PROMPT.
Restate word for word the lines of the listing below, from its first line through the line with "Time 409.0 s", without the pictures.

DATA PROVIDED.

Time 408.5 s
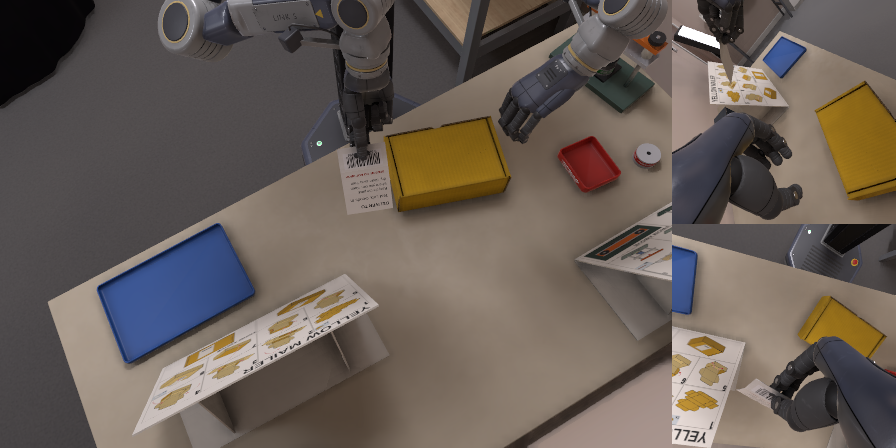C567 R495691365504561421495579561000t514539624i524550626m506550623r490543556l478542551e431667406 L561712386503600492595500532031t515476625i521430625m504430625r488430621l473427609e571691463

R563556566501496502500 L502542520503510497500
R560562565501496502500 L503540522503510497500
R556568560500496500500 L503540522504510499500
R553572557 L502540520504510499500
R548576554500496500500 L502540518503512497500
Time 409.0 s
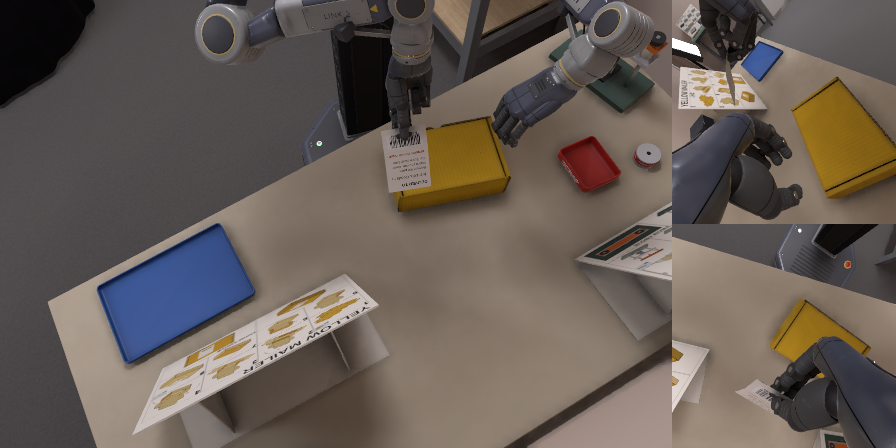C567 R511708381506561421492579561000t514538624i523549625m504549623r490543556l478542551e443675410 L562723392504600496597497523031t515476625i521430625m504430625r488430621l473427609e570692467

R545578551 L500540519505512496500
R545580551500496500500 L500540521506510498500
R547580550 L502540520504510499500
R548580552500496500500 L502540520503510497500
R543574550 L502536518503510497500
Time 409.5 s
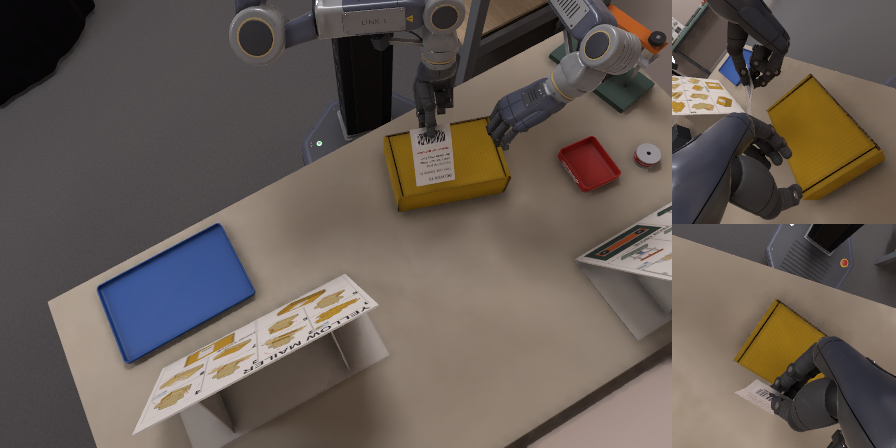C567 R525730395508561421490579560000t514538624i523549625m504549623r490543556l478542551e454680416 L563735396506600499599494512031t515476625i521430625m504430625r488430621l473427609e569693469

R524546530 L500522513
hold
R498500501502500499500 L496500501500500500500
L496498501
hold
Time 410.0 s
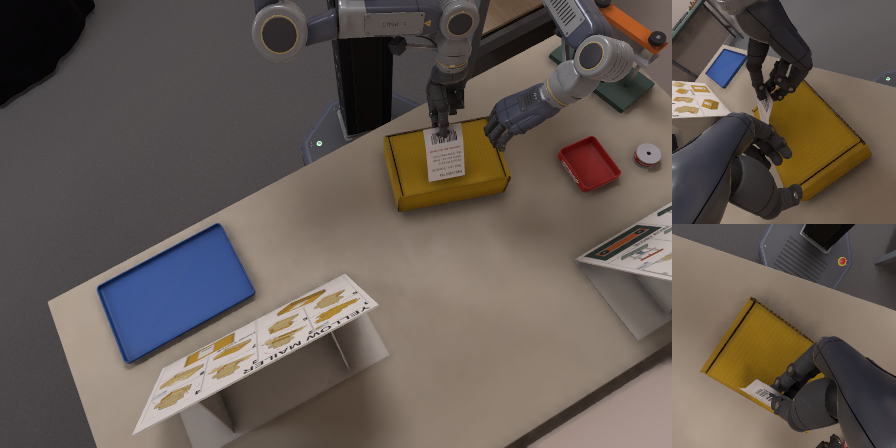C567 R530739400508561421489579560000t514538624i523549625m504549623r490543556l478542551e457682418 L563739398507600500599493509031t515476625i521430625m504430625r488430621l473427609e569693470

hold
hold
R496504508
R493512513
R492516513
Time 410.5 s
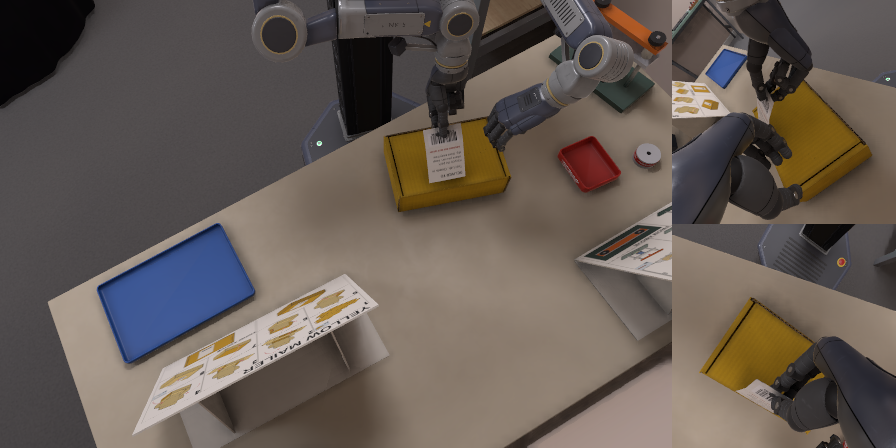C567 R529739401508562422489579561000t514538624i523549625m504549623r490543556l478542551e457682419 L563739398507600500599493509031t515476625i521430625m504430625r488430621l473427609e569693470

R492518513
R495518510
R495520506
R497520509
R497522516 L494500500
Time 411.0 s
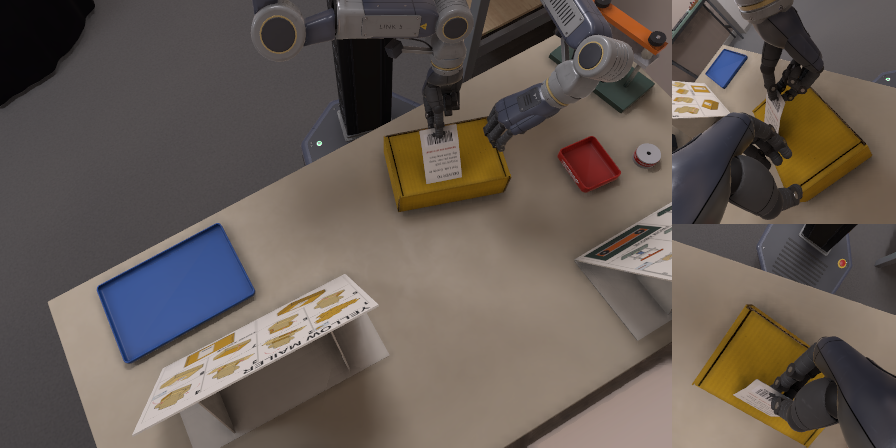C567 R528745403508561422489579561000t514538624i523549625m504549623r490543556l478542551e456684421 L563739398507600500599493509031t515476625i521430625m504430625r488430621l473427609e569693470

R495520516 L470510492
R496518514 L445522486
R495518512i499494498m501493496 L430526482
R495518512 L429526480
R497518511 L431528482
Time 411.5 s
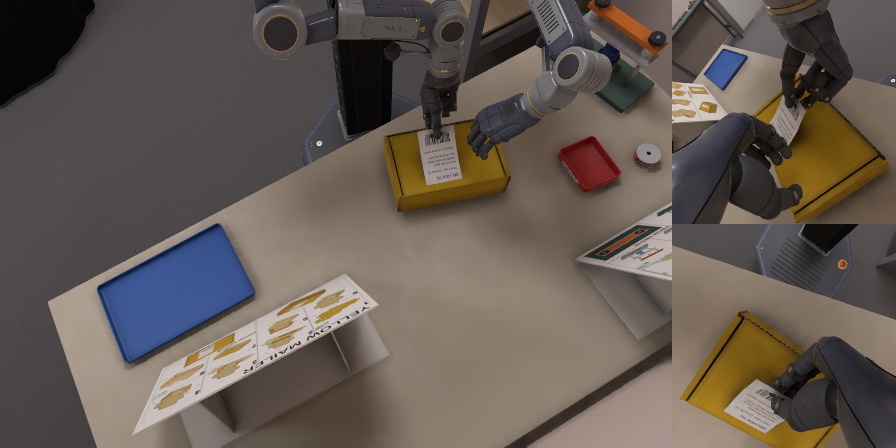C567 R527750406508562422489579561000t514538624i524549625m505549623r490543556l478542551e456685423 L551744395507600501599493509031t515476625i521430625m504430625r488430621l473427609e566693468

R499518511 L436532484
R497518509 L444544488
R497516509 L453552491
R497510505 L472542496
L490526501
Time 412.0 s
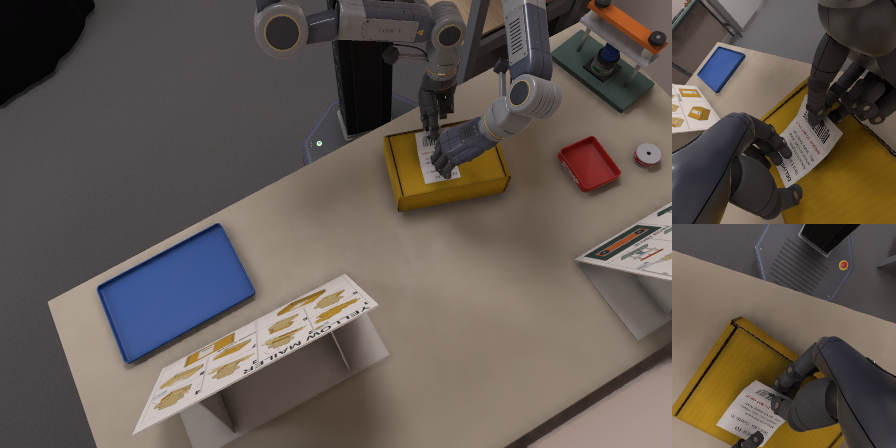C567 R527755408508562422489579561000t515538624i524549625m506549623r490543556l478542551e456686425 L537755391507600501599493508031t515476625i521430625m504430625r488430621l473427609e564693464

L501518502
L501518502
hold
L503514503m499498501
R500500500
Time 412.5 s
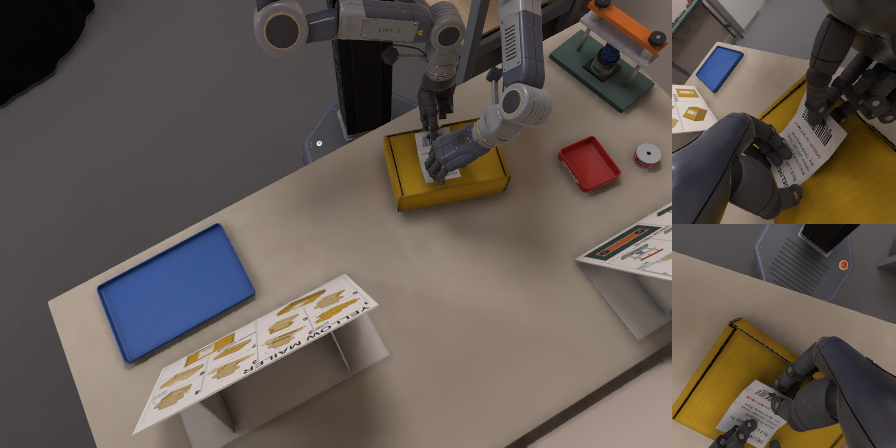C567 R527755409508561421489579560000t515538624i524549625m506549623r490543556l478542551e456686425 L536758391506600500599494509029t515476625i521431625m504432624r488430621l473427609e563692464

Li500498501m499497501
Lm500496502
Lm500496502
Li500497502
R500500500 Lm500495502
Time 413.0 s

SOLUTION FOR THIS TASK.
Time 408.5 s
C567 R495691365504561421495579561000t514539624i524550626m506550623r490543556l478542551e431667406 L561712386503600492595500532031t515476625i521430625m504430625r488430621l473427609e571691463

R563556566501496502500 L502542520503510497500
R560562565501496502500 L503540522503510497500
R556568560500496500500 L503540522504510499500
R553572557 L502540520504510499500
R548576554500496500500 L502540518503512497500
Time 409.0 s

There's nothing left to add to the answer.